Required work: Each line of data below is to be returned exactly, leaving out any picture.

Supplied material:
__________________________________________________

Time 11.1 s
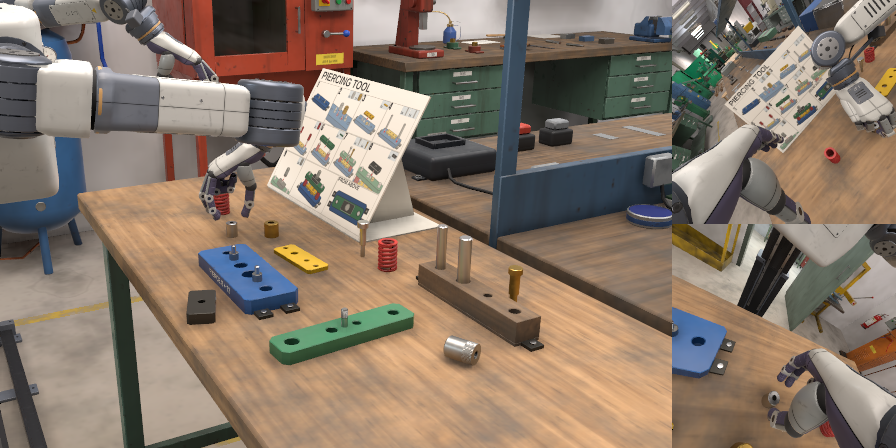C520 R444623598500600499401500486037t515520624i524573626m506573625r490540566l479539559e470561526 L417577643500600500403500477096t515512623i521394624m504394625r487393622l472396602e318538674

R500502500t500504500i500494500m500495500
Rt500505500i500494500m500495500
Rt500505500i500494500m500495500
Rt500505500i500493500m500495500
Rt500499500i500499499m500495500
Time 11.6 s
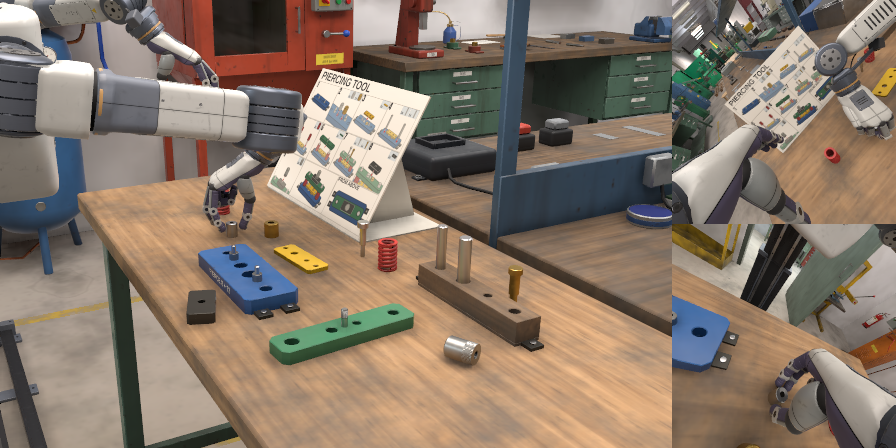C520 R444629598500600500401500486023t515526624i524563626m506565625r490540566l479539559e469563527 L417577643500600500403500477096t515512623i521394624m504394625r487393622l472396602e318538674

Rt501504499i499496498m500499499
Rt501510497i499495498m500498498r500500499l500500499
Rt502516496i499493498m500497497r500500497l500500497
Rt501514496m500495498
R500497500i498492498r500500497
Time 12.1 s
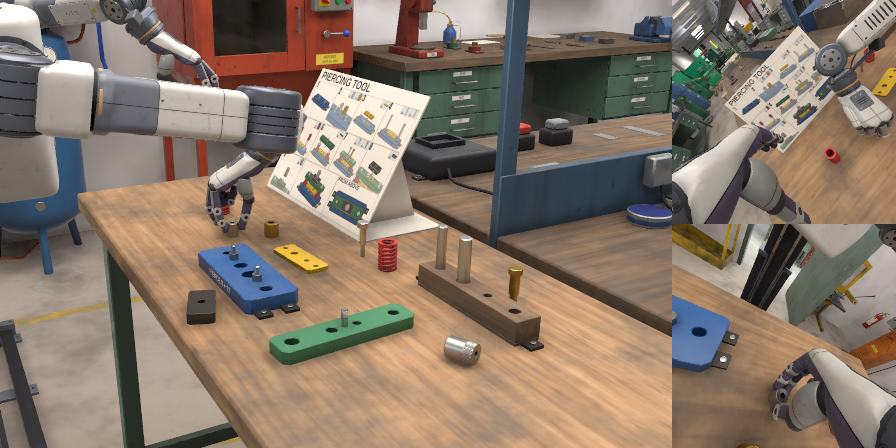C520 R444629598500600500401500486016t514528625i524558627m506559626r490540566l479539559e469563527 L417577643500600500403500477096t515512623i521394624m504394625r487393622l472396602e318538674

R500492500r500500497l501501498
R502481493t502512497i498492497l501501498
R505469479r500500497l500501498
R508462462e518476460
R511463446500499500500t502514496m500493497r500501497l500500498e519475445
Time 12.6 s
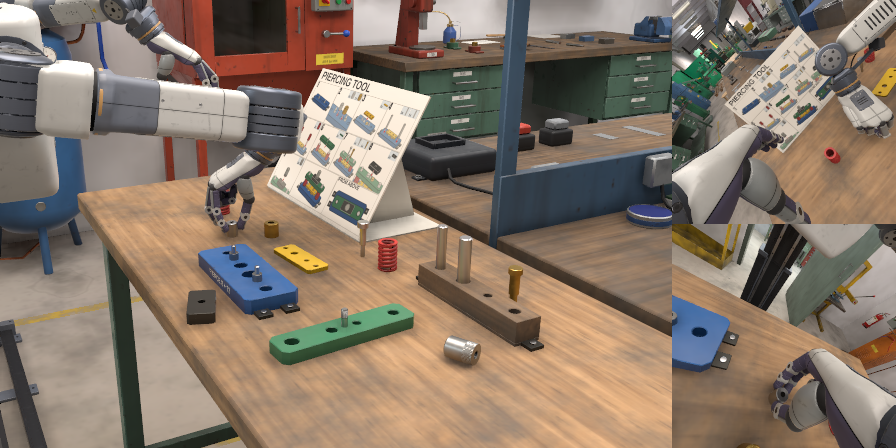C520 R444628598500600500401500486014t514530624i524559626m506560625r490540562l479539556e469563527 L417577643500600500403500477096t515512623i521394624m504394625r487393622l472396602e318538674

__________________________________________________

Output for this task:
Time 11.1 s
C520 R444623598500600499401500486037t515520624i524573626m506573625r490540566l479539559e470561526 L417577643500600500403500477096t515512623i521394624m504394625r487393622l472396602e318538674

R500502500t500504500i500494500m500495500
Rt500505500i500494500m500495500
Rt500505500i500494500m500495500
Rt500505500i500493500m500495500
Rt500499500i500499499m500495500
Time 11.6 s
C520 R444629598500600500401500486023t515526624i524563626m506565625r490540566l479539559e469563527 L417577643500600500403500477096t515512623i521394624m504394625r487393622l472396602e318538674

Rt501504499i499496498m500499499
Rt501510497i499495498m500498498r500500499l500500499
Rt502516496i499493498m500497497r500500497l500500497
Rt501514496m500495498
R500497500i498492498r500500497
Time 12.1 s
C520 R444629598500600500401500486016t514528625i524558627m506559626r490540566l479539559e469563527 L417577643500600500403500477096t515512623i521394624m504394625r487393622l472396602e318538674

R500492500r500500497l501501498
R502481493t502512497i498492497l501501498
R505469479r500500497l500501498
R508462462e518476460
R511463446500499500500t502514496m500493497r500501497l500500498e519475445
Time 12.6 s
C520 R444628598500600500401500486014t514530624i524559626m506560625r490540562l479539556e469563527 L417577643500600500403500477096t515512623i521394624m504394625r487393622l472396602e318538674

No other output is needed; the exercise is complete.